All comments from YouTube:

@theradioghost8440

I was raised Roman Catholic not Mormon but this hits so fucking close to home. I’m trans and bisexual and I hid it for so many years. There was so much shame. I left the church last year and never looked back but I have so much trauma and hurt from being in that church...

@Annie-de7ph

I’m so glad you were able to get out! I was raised Mormon but I totally relate

@lilydayton5330

I remember hearing about this music video from my parents when I was still Mormon about how "disrespectful" and I agreed. Now, 5 years later I've left the church and I think this is beautiful. I will never fully understand what pain and shame that members of the LGBTQ who grew up in the church have experienced, but I can only imagine how hard it must be. People have every right to "disrespect" a religion that disrespects their very identity and makes them feel alienated.

@katego370

"People have every right to "disrespect" a religion that disrespects their very identity." THIS! Amen! I couldn't have said it better.

@sunnystreet4950

Absolutely! And not to mention, Glenn was a missionary himself. Dude put his life and soul into Mormonism.

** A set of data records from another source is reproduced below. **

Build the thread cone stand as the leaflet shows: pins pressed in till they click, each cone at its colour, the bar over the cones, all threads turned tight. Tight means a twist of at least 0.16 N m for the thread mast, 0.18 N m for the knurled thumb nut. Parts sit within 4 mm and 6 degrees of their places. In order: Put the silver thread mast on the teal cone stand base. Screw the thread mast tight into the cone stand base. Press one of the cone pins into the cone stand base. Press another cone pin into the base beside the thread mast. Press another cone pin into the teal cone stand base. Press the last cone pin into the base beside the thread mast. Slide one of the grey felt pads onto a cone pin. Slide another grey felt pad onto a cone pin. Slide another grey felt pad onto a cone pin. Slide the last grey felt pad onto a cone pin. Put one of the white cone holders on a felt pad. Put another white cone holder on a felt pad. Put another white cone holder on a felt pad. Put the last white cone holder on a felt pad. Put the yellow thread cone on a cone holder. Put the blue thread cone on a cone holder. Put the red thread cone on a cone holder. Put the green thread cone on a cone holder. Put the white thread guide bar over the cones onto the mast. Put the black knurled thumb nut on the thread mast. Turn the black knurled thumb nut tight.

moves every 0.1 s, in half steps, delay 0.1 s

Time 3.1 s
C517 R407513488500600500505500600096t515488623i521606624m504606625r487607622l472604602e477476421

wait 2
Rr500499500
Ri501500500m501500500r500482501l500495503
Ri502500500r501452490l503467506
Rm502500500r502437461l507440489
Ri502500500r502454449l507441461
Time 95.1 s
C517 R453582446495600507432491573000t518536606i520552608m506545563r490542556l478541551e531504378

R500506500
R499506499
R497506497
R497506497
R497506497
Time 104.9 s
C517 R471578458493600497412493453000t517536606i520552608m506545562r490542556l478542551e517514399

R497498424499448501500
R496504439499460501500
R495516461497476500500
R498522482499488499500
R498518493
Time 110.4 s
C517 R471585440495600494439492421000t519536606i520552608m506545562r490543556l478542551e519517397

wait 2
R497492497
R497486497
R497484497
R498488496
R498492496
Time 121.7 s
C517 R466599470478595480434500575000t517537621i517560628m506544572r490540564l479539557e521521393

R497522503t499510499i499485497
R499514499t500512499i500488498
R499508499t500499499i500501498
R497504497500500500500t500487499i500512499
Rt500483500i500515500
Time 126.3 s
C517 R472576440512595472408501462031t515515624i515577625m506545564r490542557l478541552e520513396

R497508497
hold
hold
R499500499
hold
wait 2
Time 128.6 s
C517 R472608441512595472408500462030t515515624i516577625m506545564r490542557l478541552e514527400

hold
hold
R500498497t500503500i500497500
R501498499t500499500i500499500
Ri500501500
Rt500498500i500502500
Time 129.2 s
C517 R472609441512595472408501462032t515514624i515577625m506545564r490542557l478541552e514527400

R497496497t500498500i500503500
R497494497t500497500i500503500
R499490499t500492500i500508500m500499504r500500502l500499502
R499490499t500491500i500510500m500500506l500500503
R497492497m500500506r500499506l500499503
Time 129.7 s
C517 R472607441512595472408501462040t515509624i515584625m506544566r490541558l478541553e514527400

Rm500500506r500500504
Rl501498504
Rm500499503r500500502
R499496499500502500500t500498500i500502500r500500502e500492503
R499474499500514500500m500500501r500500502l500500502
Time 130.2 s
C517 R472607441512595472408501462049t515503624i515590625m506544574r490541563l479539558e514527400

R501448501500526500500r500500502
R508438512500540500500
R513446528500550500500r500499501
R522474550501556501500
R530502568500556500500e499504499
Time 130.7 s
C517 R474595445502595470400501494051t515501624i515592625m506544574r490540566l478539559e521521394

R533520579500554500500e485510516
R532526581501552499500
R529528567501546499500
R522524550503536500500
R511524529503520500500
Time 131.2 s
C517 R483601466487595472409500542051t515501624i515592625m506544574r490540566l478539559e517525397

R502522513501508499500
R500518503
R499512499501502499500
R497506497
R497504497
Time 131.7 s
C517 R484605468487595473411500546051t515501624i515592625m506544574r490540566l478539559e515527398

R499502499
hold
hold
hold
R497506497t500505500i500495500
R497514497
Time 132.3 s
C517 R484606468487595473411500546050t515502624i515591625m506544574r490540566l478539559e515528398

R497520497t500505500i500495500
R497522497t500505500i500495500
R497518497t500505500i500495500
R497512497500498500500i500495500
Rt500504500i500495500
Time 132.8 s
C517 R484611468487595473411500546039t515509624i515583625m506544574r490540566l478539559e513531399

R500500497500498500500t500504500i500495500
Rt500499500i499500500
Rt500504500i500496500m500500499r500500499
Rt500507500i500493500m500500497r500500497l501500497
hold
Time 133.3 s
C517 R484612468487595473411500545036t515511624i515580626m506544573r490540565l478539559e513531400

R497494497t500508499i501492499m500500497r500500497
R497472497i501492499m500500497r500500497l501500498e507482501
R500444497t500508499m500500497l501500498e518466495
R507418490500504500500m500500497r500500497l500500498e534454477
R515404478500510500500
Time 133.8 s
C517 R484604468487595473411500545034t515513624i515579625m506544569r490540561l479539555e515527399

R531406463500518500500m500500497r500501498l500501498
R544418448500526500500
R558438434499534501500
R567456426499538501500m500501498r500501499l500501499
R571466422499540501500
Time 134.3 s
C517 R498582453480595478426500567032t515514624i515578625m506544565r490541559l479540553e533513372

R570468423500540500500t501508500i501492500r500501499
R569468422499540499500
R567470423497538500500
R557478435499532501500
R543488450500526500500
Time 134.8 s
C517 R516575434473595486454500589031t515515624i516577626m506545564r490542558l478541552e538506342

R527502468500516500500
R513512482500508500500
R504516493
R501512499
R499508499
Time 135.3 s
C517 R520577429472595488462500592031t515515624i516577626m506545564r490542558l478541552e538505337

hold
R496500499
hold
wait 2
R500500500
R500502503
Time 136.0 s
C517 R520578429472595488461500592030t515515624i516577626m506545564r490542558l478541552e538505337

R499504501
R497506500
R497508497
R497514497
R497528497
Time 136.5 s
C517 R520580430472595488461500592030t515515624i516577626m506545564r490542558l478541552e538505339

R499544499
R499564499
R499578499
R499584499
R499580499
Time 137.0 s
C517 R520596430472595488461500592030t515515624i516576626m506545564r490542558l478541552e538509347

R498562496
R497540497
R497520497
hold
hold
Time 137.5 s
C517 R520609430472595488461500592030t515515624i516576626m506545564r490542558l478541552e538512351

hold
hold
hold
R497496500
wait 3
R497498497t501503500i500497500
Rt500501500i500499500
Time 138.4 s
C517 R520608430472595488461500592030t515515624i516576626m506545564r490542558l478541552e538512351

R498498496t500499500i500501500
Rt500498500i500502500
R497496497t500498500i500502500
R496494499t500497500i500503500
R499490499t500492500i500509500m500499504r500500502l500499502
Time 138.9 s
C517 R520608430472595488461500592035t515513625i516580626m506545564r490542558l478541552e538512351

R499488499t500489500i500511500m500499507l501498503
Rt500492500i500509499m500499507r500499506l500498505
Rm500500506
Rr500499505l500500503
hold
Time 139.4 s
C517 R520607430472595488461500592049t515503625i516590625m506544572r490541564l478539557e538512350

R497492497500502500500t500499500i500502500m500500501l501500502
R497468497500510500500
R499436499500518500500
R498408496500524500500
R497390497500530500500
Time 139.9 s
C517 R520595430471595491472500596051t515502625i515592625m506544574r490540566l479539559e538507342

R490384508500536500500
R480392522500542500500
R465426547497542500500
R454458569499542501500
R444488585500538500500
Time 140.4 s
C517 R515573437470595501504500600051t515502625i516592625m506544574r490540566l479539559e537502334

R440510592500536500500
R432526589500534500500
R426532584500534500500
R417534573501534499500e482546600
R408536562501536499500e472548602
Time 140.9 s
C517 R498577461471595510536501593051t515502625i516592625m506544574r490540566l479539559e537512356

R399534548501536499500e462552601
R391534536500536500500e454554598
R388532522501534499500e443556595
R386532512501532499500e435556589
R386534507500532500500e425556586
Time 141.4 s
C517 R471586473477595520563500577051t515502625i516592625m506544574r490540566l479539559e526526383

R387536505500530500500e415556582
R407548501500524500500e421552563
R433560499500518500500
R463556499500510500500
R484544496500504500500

He’s allowed to do whatever he wants to a religion that did nothing but take from him and their members

@guidadiehl9176

@SunnyStreet No he's not.

@bellab3346

@@guidadiehl9176 Yes he is, being LGBT+ in the church is literally deadly, when leaders tell us we would be better off dead than being who we are. I hated myself so badly that suicide wasn't far off, if you don't know what we went through then shut the fuck up.

@elche1976

Good point. People with mental illness shouldn't be made fun of. Worse when they admit to being alcoholics and drug users.

1 More Replies...

@JSmart32388

Tyler basically says what every ex-mormon has felt. It's a wonderful song.

@IntelligentTrent

I love this song... I've listened to it dozens of times already. The drums are punchy, and those analogue synths are heavenly... Very good lyrics too. I left the church a couple years ago because I decided not to go on a mission and I was alienated, and I was discovering things about Mormon history that bothered me. Leaving is one of the best decisions I've ever made. I am happier than ever, which is kind of funny because Mormons will make you believe that your life is meaningless without the church. Leaving the church feels like leaving an abusive relationship.